Citation : 2022 Latest Caselaw 1212 Cal
Judgement Date : 15 March, 2022
11 15.3.2022
Sc Ct. no.8
I.A. No. CAN 1 OF 2017
(Old No. CAN 10920 OF 2017)
(Application for injunction)
with
CAN 2 OF 2022
in
FMA 1394 OF 2018
--------------
Vikrama Singh & Ors.
Vs.
Bhim Shankar Tewari & Ors.
Mr. Aniruddha Chatterjee Mr. Partha Pratim Ray Mr. Shibaji Kumar Das Mr. Sanjay Sadhu Mr. Ahshan Ahmed Ms. Rupsa Sreemani.
...For the Applicant/ Appellant.
Mr. Raja Basu Chowdhury Mr. Rishav Banerjee Ms. Sanjukta Ray.
...For the Respondent Nos. 1 & 2.
By consent of the parties the application being CAN
2 of 2022 has been treated as on day's list.
The parties to the appeal are the descendants of
Sarju Prasad. The appellants are the legal heirs of the
first wife of Sarju Prasad. The parties prima facie are
governed by the Mitakshara School of Hindu Law.
Initially the daughters of the Mitakshara School of Hindu
Law were not considered to be coparceners, however, by
reason of the amendment to the Hindu Succession Act,
1956 in the year 2005, have become entitled to the share
of the unpartitioned portion of the estate of their
ancestors. The appellants alleged that there are
unpartitioned properties and assets and, accordingly,
they are entitled to their share in such properties.
Learned trial Judge, however, seems to have not
taken note of the aforesaid fact and refused to pass an
order of injunction in favour of the appellants after
contested hearing, inter alia, on the ground that the
properties of Sarju Prasad were partitioned in the year
1982 relying on the documents disclosed by the
respondents and further held that the daughters in a
coparcenary has no interest and, accordingly, cannot
claim any partition.
An interlocutory application is required to be
decided on the basis of the affidavit evidence. However,
at the time of considering a claim of a coparcener, the
trial court was required to take into consideration the
amendment made in 2005 and there were not sufficient
materials to show that all properties, left by Suraj Prasad,
were partitioned and, accordingly, the present appellants
may not have any share in the property.
The difficulty, however, arose by reason of the order
passed by the Larger Bench of the Hon'ble Supreme Court
in Vineeta Sharma -vs.- Rakesh Sharma & Ors.

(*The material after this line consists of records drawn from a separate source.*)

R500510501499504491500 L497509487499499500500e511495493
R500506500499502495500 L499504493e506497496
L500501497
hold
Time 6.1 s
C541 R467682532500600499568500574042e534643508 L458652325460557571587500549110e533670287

reported in 2020 (9) SCC 1 in which the Hon'ble
Supreme Court has observed that the provision contained
in substituted Section 6 of the Hindu Succession Act,
1956 confers status of coparcener on the daughter born
before or after amendment in the same manner as son
with same rights and liabilities (see paragraph 137 of the
report). The impugned order was passed on 15th
September, 2017. The law at that point of time was not
settled. There were divergent views on the date when the
impugned order was passed. On the date of the order it
was possible for the trial court to exclude the daughters
as coparceners. However, having regard to the fact that
the law has been settled, the impugned order needs to be
revisited as it now gives a right to a daughter to the
coparcenary properties.
In view thereof, there shall be an order of injunction
restraining the respondents from alienating, encumbering
or creating any third party interest in respect of the
properties as on date till the disposal of the suit.
Mr. Raja Basu Chowdhury, learned counsel
appearing on behalf of the respondents has fairly
submitted that on 18th January, 2016 that is during the
pendency of the suit a development agreement alleged to
have been entered into with the developer in respect of
one of the properties. By reason of the judgment of the
Hon'ble Supreme Court, the appellants could have a
claim in the suit to the extent of their share in the
property provided the suit is decreed in favour of the
appellants.
However, having regard to the fact that the said
agreement was implemented and steps have been taken
towards construction of buildings, we direct the
respondents to deposit Rs.2 crore (Rupees two crore) to
the credit of the suit subject to the final adjudication of
the suit. The learned trial judge shall invest the said
amount in a nationalised bank in a short term fixed
deposit yielding highest return.
The owners' allocation under the said agreement
shall not be transferred without leave of the trial court.
We make it clear that we have not restrained
implementation of the development agreement subject to
fulfillment of the aforesaid conditions.
In view of the fact that the defendant nos. 1 and 2
have already filed their written statements, we request the
trial court to pass peremptory direction with regard to
procedural matters in order to make the said suit ready
and dispose of the suit preferably within a period of one
year from the date of framing of the issues subject to the
convenience of the learned court.
In the event the other defendants have not filed
their written statements, the trial court may proceed
against such defendants ex parte.
None of the parties should be allowed to adopt
dilatory tactics to delay the hearing of the suit.
The appeal and the applications are, accordingly,
disposed of. However, there shall be no order as to costs.
Photostat certified copy of this order, if applied for,
be furnished to the parties on usual undertaking.